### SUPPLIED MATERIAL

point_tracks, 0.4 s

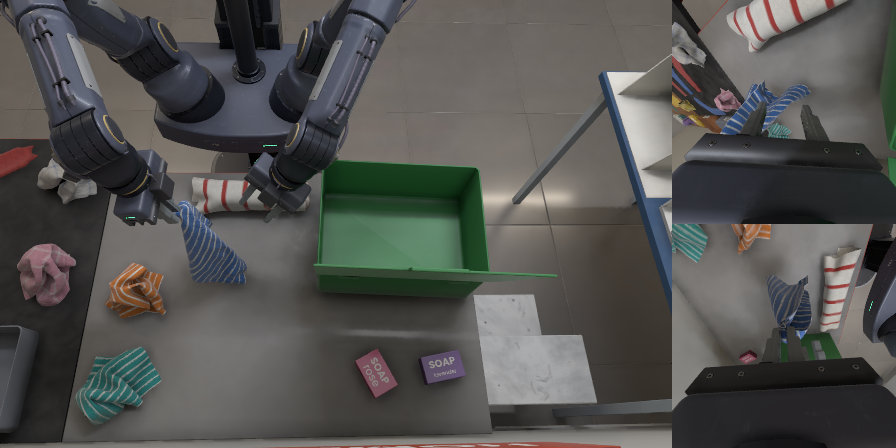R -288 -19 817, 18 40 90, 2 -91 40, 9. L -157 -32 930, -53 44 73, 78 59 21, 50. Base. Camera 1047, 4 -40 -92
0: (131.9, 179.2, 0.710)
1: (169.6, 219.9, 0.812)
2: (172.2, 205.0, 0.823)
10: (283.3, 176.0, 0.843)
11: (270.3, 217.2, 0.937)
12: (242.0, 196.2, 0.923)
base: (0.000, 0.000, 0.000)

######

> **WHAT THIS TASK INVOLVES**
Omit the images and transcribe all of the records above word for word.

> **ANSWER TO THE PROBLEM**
point_tracks, 0.4 s

R -288 -19 817, 18 40 90, 2 -91 40, 9. L -157 -32 930, -53 44 73, 78 59 21, 50. Base. Camera 1047, 4 -40 -92
0: (131.9, 179.2, 0.710)
1: (169.6, 219.9, 0.812)
2: (172.2, 205.0, 0.823)
10: (283.3, 176.0, 0.843)
11: (270.3, 217.2, 0.937)
12: (242.0, 196.2, 0.923)
base: (0.000, 0.000, 0.000)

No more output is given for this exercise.